Friday evening when I left the newsroom, I couldn’t shake the feeling that something was wrong, that I was leaving something behind, or that maybe this was one of those rare times in life when significant, life-altering events take place.
I’ve left a couple of jobs over the years, places I enjoyed working but left for family reasons, or for an opportunity to pursue a promotion. At those times I always felt a sense of excitement, of anticipation, but that was tempered somewhat with the idea I was leaving behind a piece of my life, people and places that had become important to me.
Friday I felt like that, without the excitement, just the feeling of impending loss, a bit of trepidation for what might be coming, the sense that change and uncertainty was in the air. Driving home it struck me why I felt that way.
Part of my life — a major part of who I have been the past 22 years — is ending.
As you read this I’ll be in Charlottesville, Va., saying good-bye to my 20-year-old daughter. We spent the weekend taking her to her new home at the University of Virginia. Yes, I know I wrote about this last week, and I do try to stay away from writing about my family in this column, but if you’ll indulge me one more time. Well, maybe two more, because I’m sure I’ll have something else along these lines to write about in a couple of weeks, when my 21-year-old (soon to be 22) is married.
I’m certain there are a goodly number of parents in our community who can identify with what I’m feeling, seeing your young ones take off on their own, especially at this time of year when college freshmen make their first sojourn away from home.
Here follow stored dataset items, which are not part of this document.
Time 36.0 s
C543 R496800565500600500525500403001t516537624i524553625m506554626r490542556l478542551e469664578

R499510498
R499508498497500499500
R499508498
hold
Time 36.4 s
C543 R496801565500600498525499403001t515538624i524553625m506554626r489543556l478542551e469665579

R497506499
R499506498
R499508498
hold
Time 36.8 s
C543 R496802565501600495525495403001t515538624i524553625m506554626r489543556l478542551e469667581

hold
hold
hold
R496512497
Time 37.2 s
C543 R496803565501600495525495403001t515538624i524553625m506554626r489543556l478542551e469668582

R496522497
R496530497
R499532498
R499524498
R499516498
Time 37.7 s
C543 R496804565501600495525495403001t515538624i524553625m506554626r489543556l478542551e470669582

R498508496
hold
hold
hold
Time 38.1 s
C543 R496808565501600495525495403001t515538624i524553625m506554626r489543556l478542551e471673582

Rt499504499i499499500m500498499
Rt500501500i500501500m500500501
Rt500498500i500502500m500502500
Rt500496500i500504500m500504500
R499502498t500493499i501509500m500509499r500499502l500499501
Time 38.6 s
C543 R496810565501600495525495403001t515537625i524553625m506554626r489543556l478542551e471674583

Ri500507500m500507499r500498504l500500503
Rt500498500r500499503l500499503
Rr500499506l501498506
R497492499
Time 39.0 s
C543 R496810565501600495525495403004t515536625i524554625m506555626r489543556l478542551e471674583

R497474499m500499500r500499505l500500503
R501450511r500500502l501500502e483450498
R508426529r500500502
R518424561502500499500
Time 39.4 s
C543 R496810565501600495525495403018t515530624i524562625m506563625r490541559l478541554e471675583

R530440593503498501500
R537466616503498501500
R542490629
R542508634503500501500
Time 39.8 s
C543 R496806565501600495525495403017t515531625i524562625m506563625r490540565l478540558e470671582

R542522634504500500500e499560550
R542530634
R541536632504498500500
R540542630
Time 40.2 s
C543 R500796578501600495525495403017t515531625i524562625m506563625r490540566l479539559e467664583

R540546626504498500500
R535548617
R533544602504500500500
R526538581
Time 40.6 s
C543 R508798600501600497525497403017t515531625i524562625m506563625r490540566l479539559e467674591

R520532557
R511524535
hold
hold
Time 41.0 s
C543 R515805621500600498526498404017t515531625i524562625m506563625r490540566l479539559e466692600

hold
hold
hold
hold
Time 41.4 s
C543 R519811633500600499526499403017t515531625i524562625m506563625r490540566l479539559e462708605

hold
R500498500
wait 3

For me, it’s doubly so, with both leaving so close together.
I suppose that’s the way it should be. These two girls have been together for their entire lives — they went to camp together, summer mission trips, even worked together at a local restaurant before moving on to work together at a local fast food establishment.
They’ve done triathlons together, swim team, 5Ks, played on the same basketball and soccer teams and attended community college together the past two years. Their interests did diverge a bit in high school, with Erica, the older one, continuing on in basketball (played on a two-time state championship team) while Mary Catherine, the younger one, stepped out of sports.
Like all parents, I’m going to worry. For Mary Catherine, I’ll always wonder if she’s eating right, if she’s taking care of herself, if she has enough money, if she’s working too hard, if she has anyone waiting up for her to ensure she arrives home safely, if she’s lonely and homesick, if her classes are going well, if she’s made friends (and the right kind). With Erica, the fact that she’s marrying a fine young man I’m proud to welcome into the family will alleviate some of my worry. I’ll still be concerned that she and her soon-to-be husband, Andrew, have enough money, that their cars are running okay, that the neighborhood they live in is safe, that they’ll find work, that she will still finish school, that they’ll make it back this way to live as they hope.
Believe me, those lists could go on and on, but I think you understand what I’m saying.
With the two of them moving out, it’s really hit me in the past couple of days that this truly is the ending of a major part of my life. I still have two boys at home — age 18 and soon-to-be 17, as well as a younger daughter, Allison, who is 12. The boys, despite their age, will probably be around a few more years, at least through community college. And my youngest girl may be at home another eight years or so if she follows the community college route, so it’s not as if we’re faced with a suddenly empty nest.
But the days of practical jokes between the kids (or by me on the kids), of talking with them every day, of watching them talk and hang out with and do things for one another as siblings and as close friends, of Jonathan (the oldest boy) trying to trade Mary Catherine for 15 cheeseburgers (or Julian, the youngest of the boys, offering to trade his brother for pizza), are coming to an end.
And I realized Friday, as happy and excited as I am for them and the opportunities they are about to experience, and as sad and worried as I am as a parent, that’s not all that’s bothering me.
I was 24 when Stephanie and I married, old enough to have been out on my own for a few years, but not old enough to really have figured out much in life. Three years later Erica was born, and for the 22 years since then virtually everything I’ve done — every job decision, every move to a new town (or turning down an opportunity to move), how I spend my evenings, how we spend our money, what I might give up so that they might have a little more, what church to attend or not to attend — everything has been based on the kids, on how that decision would affect them.
Sometimes those decisions were right, other times they turned out not to have been the wisest move. I have tried my best to be a good father to them, and sometimes I was a good dad, other times probably not so much, at least not as much as I would have liked.
But now the two oldest are going out on their own, and the next two aren’t all that far behind. Even if the boys stay around for a few years longer, the family dynamic will change now, and I can foresee the time when the kids will all be gone.
Despite the fact I’ll continue to wonder how they are doing, if they have enough, if they need help, the main purpose of my existence for virtually my entire adult life will change, and I’m not entirely sure exactly what that will mean.
I suppose in that regard my kids and I are similar, all of us facing change, stepping out into the unknown.